Donnerstag, 25. November 2010

Towards fast scientific python

Python seems to come of age in its role as an universal language for scientific computing. It already has a good standing in the computational neuroscience community. The Neural Ensemble project gathers some initiatives that use Python as the primary language for neuronal simulation and data analysis. Large simulator projects like Nest and NEURON adopted Python as their primary command language already a few years ago. The core of those simulators is still written in C/C++, which delivers good performance, but leads to interfacing issues with the command language. Those issues can be addressed by clever software design, but a pure-python implementation of a simulator is much more convenient regarding maintainability and extendibility. The problem is, that pure Python will lag behind the speed of compiled languages like C/C++ by an order of magnitude.

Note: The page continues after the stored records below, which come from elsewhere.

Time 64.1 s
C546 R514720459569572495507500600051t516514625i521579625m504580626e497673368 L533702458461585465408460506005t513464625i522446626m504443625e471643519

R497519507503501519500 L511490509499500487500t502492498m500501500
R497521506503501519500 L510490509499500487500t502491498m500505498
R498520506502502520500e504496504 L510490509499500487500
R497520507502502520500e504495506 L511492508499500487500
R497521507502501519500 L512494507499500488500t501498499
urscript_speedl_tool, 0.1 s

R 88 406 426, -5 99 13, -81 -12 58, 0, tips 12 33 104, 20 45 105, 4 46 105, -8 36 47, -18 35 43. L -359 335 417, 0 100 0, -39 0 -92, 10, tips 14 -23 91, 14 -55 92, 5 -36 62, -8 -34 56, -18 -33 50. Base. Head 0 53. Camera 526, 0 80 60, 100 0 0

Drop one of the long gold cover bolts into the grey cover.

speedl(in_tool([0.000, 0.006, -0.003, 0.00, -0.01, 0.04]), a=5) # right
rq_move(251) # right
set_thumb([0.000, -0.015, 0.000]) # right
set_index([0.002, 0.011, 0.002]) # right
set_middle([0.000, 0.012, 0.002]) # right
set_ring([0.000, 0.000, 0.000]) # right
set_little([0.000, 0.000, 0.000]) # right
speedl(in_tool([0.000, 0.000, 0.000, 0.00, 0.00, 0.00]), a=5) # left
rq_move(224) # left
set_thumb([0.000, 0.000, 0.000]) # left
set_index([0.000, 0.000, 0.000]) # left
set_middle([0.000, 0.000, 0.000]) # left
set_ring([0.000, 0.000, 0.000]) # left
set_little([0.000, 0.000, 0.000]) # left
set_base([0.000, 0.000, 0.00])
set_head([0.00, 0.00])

The Brian simulator is designed to be a simulator written entirely in python. To cope with the speed of C/C++-based simulators, Brian can generate compiled code from the python network model. This code can also be compiled for graphics processors (GPUs), which promise high speedups for computational problems that can be parallelized efficiently. The Brian developers describe how to do just that in their article on vectorized algorithms for neuronal simulations, which is one of my current favorite papers.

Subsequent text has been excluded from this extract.